The dependencies for Share and Recover are as follows:

  • polynomial_evaluate(x, poly) from [FROST], Section 4.2.1 for evaluating a given polynomial specified by poly on the input x.
  • polynomial_interpolation(points) from [FROST], Section 4.2.3 for constructing a polynomial of degree N-1 from the set points of size N and returning the coefficient list, where the 0-th coefficient of the polynomial is the first element in the output list.

3.1.2. Verifiable Secret Sharing

This section specifies Feldman's verifiable secret sharing (VSS) [Feldman] for implementing the sharing scheme. This functionality is implemented using ristretto255 [RISTRETTO]. Share and Recover are implemented as follows, where Nshare = 2*Nscalar and Ncommitment = k*Ne, where Ne is the size of a serialized group element.

def Share(k, secret, rand):
  # Construct the secret sharing polynomial
  poly = [G.HashToScalar(secret, str(0))]
  for i in range(1, k):
    poly.extend(G.HashToScalar(rand, str(i)))

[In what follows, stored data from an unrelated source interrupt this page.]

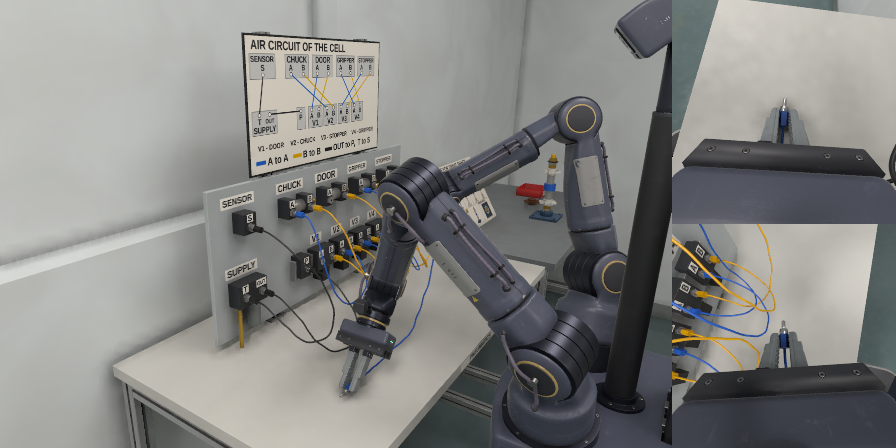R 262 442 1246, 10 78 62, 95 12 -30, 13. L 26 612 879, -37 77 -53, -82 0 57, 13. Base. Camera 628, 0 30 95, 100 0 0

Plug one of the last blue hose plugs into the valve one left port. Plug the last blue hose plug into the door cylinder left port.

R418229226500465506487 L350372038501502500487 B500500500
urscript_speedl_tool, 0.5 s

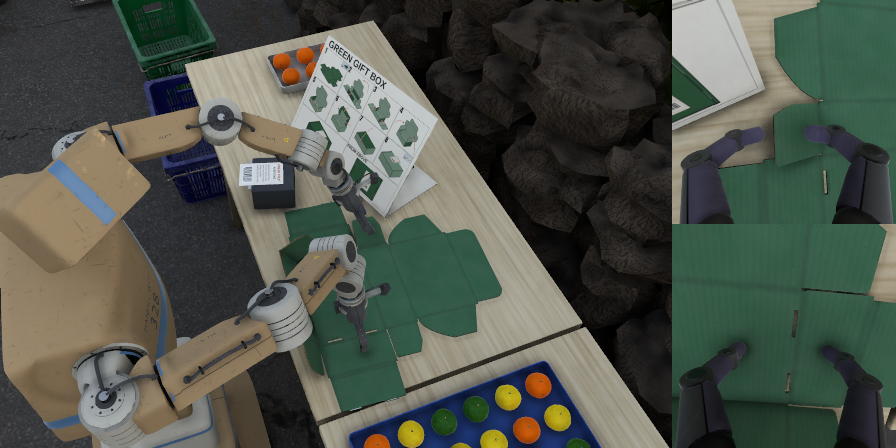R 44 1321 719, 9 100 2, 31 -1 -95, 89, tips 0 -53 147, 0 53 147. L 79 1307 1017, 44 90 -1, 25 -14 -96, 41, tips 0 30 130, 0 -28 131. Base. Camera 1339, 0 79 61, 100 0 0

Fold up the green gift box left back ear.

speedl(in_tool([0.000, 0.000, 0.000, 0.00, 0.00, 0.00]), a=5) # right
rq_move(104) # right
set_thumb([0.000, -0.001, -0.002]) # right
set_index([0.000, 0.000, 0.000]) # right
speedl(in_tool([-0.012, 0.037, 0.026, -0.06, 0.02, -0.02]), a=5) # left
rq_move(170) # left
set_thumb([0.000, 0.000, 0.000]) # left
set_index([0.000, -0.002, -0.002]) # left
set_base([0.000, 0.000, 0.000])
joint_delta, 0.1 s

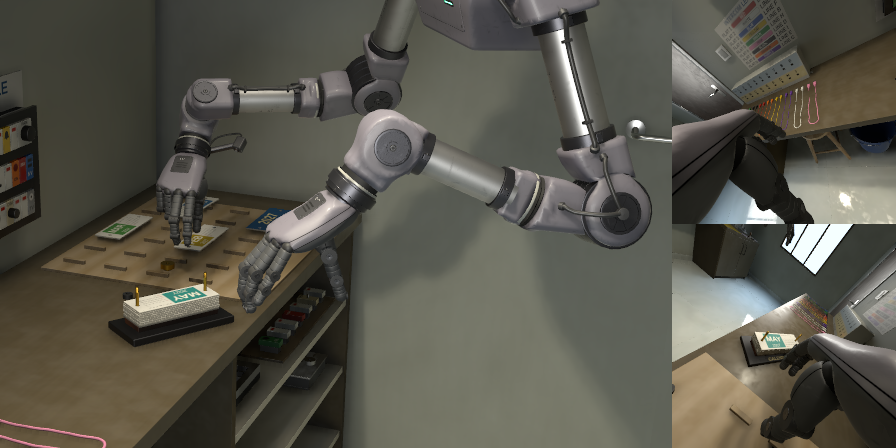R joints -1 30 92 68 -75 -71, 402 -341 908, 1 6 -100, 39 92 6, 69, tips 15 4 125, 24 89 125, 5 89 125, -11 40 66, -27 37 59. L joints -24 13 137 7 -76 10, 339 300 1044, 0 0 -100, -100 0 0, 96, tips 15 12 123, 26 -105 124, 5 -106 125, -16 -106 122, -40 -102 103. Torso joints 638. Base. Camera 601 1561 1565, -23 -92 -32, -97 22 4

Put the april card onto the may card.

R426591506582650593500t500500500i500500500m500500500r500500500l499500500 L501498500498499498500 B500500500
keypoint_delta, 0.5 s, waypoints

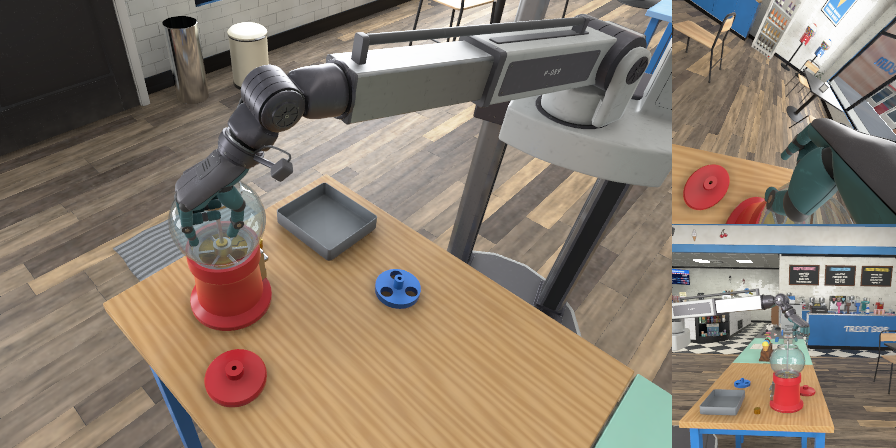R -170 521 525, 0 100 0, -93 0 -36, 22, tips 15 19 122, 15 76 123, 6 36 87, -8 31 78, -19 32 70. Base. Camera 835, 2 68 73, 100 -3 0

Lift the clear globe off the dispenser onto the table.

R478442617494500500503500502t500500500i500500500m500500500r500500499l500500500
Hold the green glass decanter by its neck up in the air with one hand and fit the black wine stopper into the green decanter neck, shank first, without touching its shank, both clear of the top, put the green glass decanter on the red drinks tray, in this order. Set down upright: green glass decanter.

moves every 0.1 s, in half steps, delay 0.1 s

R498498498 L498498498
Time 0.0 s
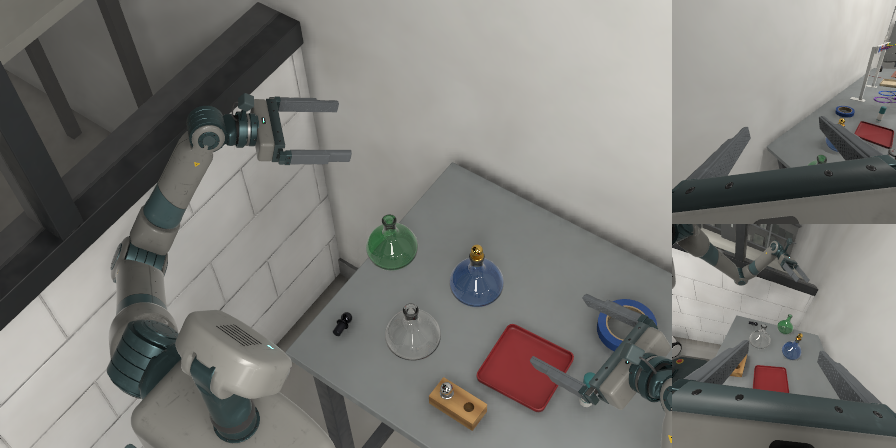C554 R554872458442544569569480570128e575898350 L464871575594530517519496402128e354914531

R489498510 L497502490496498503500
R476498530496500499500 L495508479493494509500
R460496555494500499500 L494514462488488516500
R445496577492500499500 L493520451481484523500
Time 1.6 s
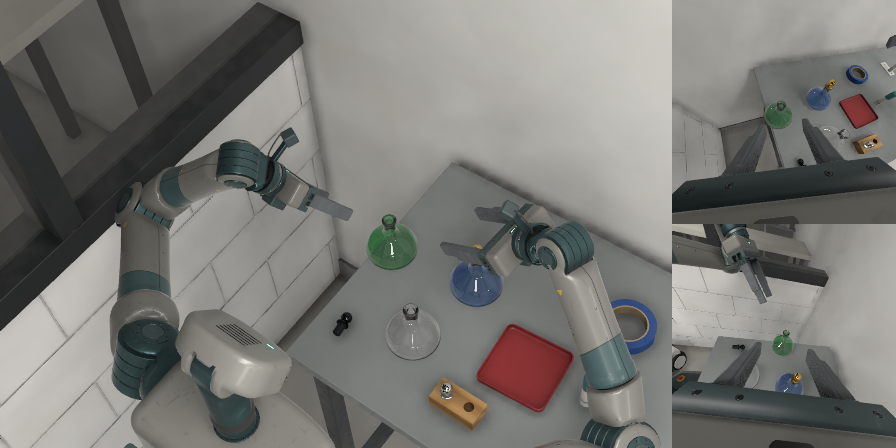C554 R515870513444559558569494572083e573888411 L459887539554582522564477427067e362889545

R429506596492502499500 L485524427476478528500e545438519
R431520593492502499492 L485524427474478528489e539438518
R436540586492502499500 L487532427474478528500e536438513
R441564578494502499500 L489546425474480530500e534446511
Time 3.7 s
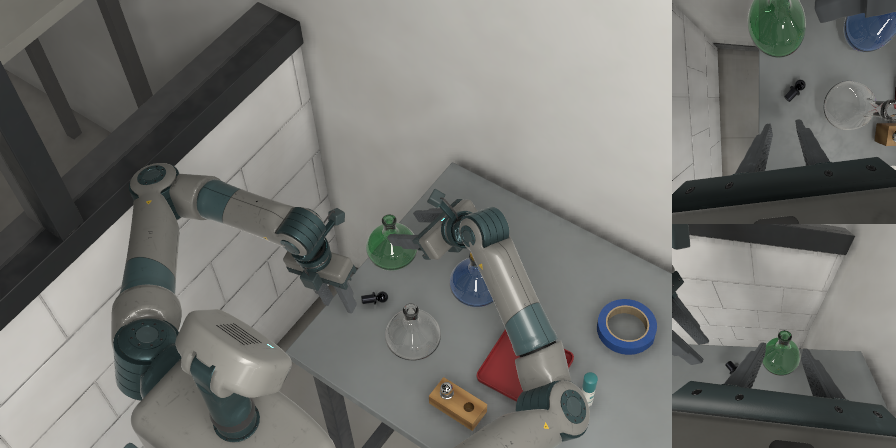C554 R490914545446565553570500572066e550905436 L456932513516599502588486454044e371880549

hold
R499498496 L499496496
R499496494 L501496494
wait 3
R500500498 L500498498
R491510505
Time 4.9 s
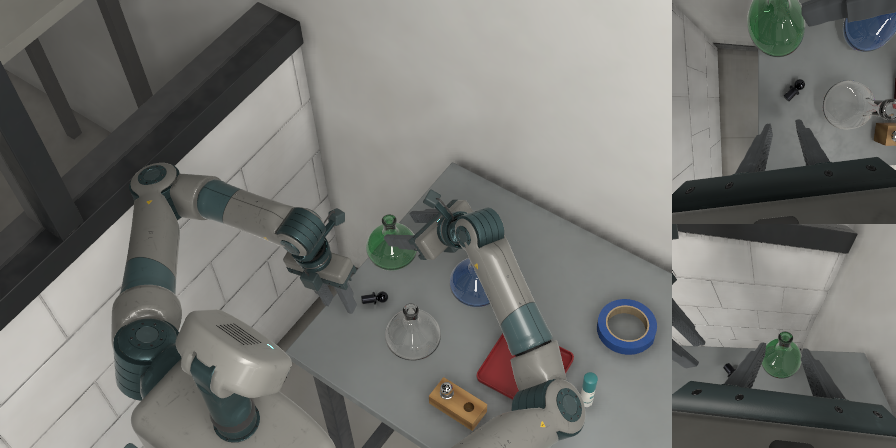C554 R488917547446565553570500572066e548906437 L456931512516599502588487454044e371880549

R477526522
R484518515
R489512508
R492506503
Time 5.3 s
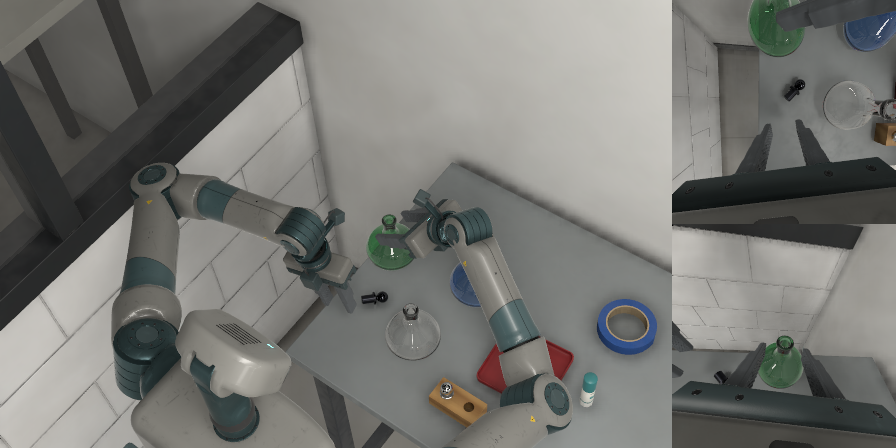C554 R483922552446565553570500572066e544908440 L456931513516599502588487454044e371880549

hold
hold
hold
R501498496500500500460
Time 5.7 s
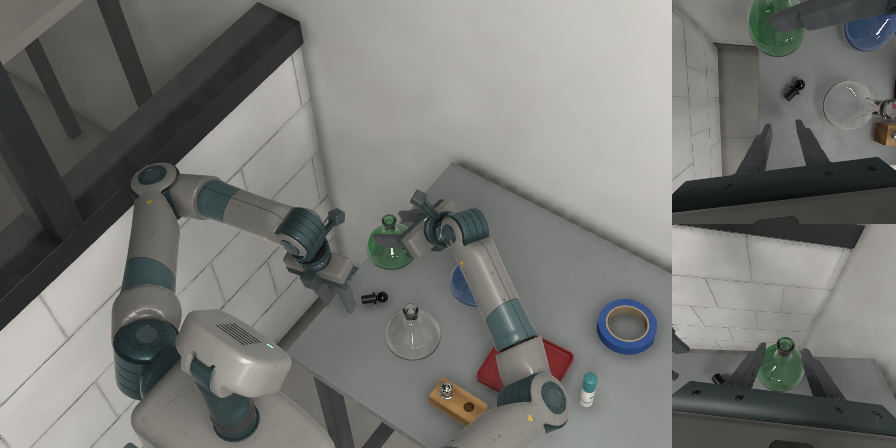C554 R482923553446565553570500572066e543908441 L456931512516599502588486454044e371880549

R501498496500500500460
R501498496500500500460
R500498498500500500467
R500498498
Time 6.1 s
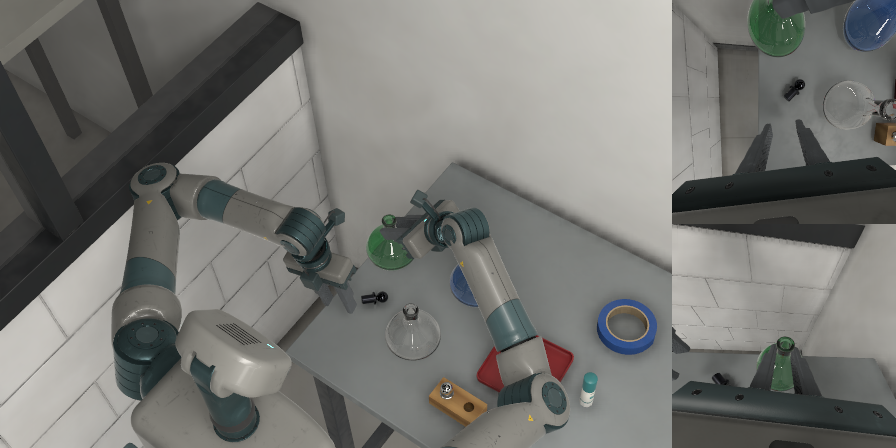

  # Compute the secret (and polynomial) commitment
  commitment = Commit(poly)

  # Evaluate the polynomial at a random point
  x = G.RandomScalar()
  y = polynomial_evaluate(x, poly)

  # Construct the share
  x_enc = G.SerializeScalar(x)
  y_enc = G.SerializeScalar(y)
  share = x_enc || y_enc

  return share, commitment

def Recover(k, share_set):
  if share_set.length < k:
    raise RecoveryFailedError

  points = []
  for share in share_set:
    x = G.DeserializeScalar(share[0:Nshare])
    y = G.DeserializeScalar(share[Nshare:])
    points.append((x, y))

  poly = polynomial_interpolation(points)
  return poly[0]

The helper functions polynomial_evaluate and polynomial_interpolation are as defined in the previous section. The helper function Commit is implemented as follows:

def Commit(poly):
  commitment = nil
  for coefficient in poly:
    C_i = G.ScalarBaseMult(coefficient)
    commitment = commitment || G.SerializeElement(C_i)
  return commitment

Moreover, VSS extends the syntax of SSS to add another function, Verify, that is used to check that a share is correct for a given commitment. Verify is implemented as follows.

def Verify(share, commitment):
  x = G.DeserializeScalar(share[0:Nshare])
  y = G.DeserializeScalar(share[Nshare:])
  S' = G.ScalarBaseMult(y)

  if len(commitment) % Ne != 0:
    raise Exception("Invalid commitment length")
  num_coefficients = len(commitment) / Ne
  commitments = []
  for i in range(0, num_coefficients):
    c_i = G.DeserializeElement(commitment[i*Ne:(i+1)*Ne])
    commitments.extend(c_i)

  S = G.Identity()
  for j in range(0, num_coefficients):
    S = S + G.ScalarMult(commitments[j], pow(x, j))
  return S == S'

3.2. Verifiable Oblivious Pseudorandom Function

A Verifiable Oblivious Pseudorandom Function (VOPRF) is a two-party protocol between client and server for computing a PRF such that the client learns the PRF output and neither party learns the input of the other. This specification depends on the prime-order VOPRF construction specified in [OPRF], draft version -10, using the VOPRF mode (0x01) from [OPRF], Section 3.1.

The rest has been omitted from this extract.